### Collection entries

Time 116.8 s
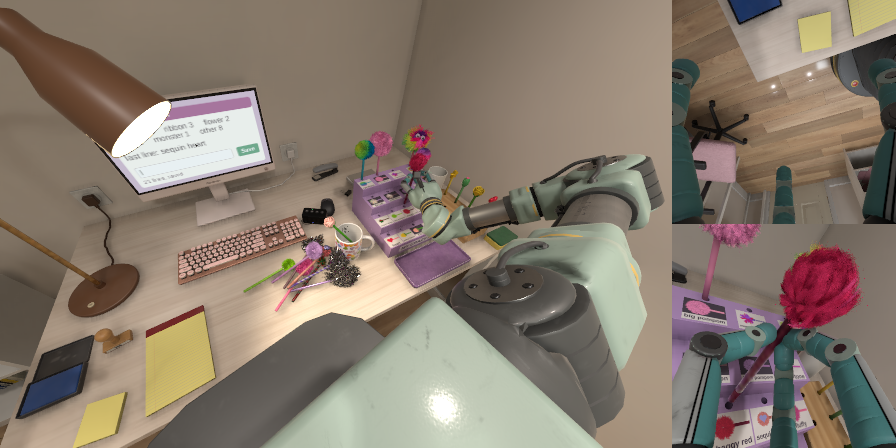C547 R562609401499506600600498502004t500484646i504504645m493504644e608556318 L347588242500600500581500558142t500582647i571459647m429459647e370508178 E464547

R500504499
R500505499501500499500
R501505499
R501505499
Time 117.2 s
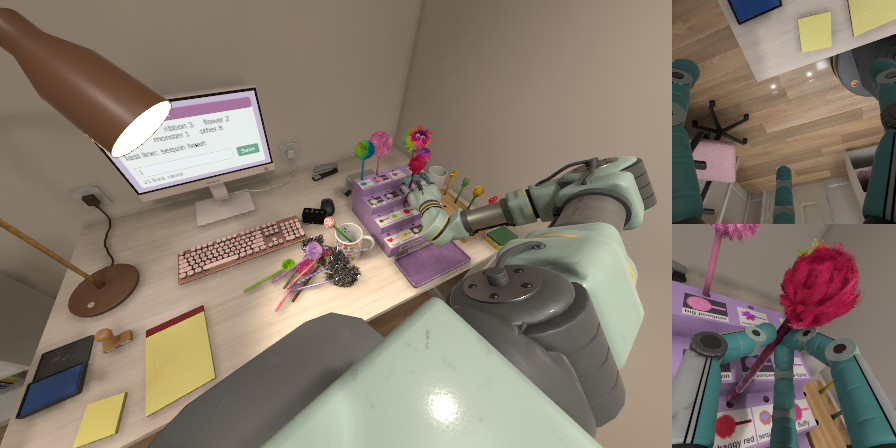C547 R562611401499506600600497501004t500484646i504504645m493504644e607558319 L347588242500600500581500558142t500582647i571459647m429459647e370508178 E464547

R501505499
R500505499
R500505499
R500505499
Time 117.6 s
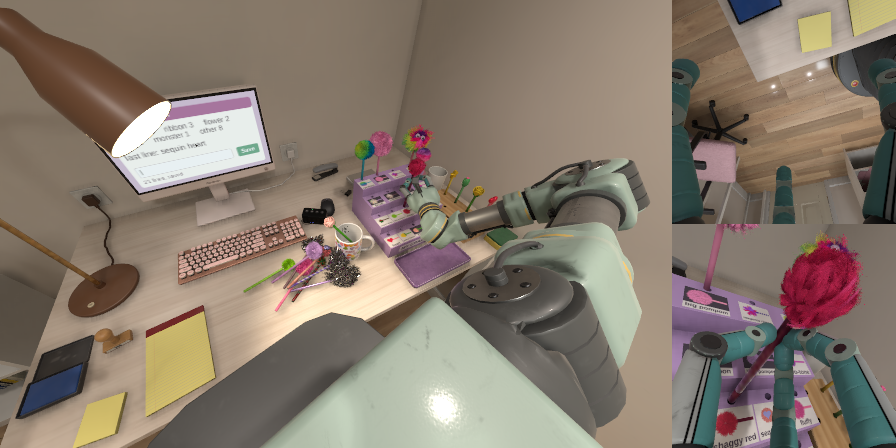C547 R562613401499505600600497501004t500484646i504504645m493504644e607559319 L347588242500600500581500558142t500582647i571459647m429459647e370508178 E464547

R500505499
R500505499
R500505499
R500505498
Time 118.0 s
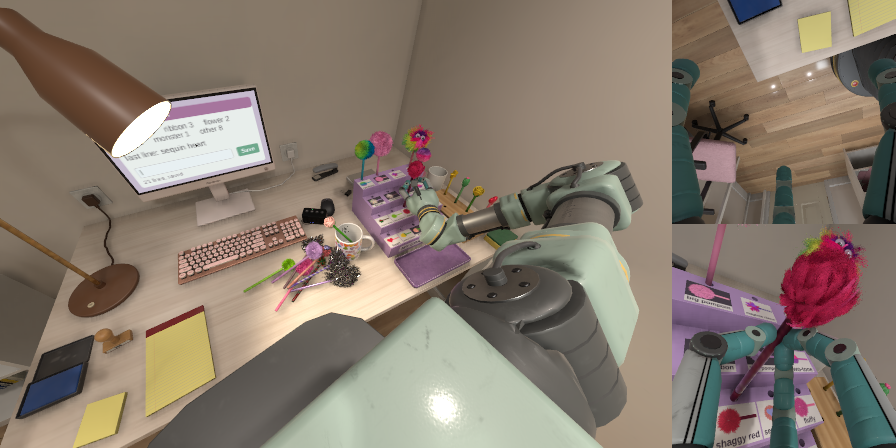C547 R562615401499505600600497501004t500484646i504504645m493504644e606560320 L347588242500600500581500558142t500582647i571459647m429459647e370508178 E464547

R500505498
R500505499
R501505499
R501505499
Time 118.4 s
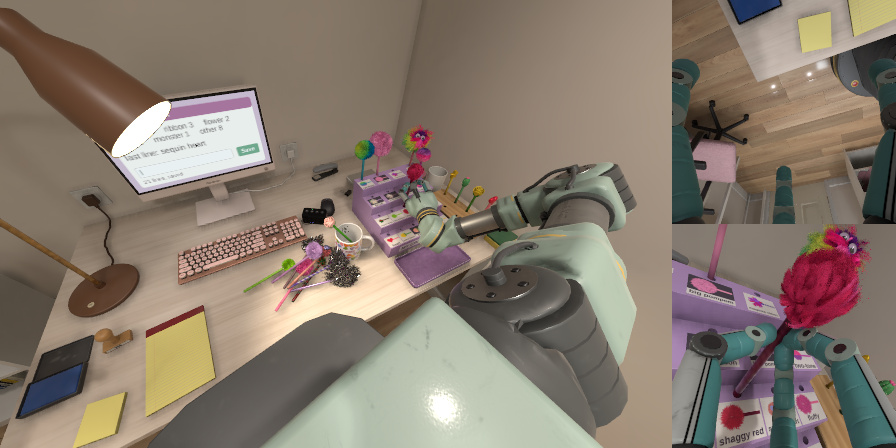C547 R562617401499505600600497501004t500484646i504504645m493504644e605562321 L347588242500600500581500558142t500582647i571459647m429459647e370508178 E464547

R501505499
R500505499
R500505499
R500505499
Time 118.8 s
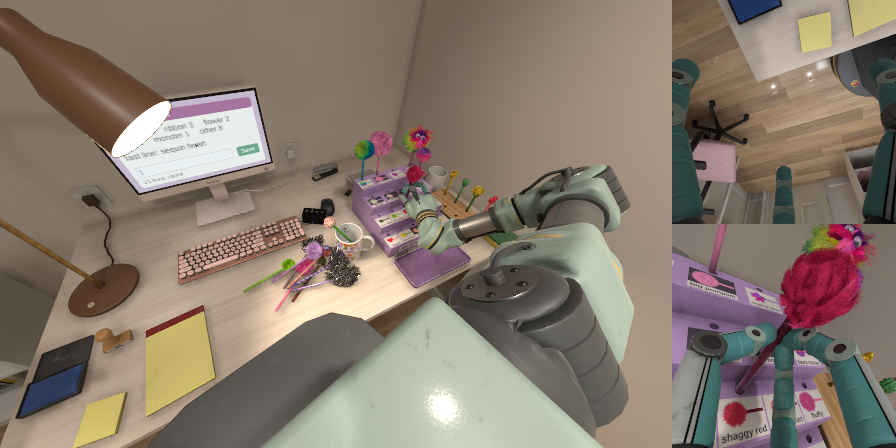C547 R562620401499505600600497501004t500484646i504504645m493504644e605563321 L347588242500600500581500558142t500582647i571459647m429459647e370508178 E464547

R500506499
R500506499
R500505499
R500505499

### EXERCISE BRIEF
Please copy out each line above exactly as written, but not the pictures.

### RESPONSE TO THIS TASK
Time 116.8 s
C547 R562609401499506600600498502004t500484646i504504645m493504644e608556318 L347588242500600500581500558142t500582647i571459647m429459647e370508178 E464547

R500504499
R500505499501500499500
R501505499
R501505499
Time 117.2 s
C547 R562611401499506600600497501004t500484646i504504645m493504644e607558319 L347588242500600500581500558142t500582647i571459647m429459647e370508178 E464547

R501505499
R500505499
R500505499
R500505499
Time 117.6 s
C547 R562613401499505600600497501004t500484646i504504645m493504644e607559319 L347588242500600500581500558142t500582647i571459647m429459647e370508178 E464547

R500505499
R500505499
R500505499
R500505498
Time 118.0 s
C547 R562615401499505600600497501004t500484646i504504645m493504644e606560320 L347588242500600500581500558142t500582647i571459647m429459647e370508178 E464547

R500505498
R500505499
R501505499
R501505499
Time 118.4 s
C547 R562617401499505600600497501004t500484646i504504645m493504644e605562321 L347588242500600500581500558142t500582647i571459647m429459647e370508178 E464547

R501505499
R500505499
R500505499
R500505499
Time 118.8 s
C547 R562620401499505600600497501004t500484646i504504645m493504644e605563321 L347588242500600500581500558142t500582647i571459647m429459647e370508178 E464547

R500506499
R500506499
R500505499
R500505499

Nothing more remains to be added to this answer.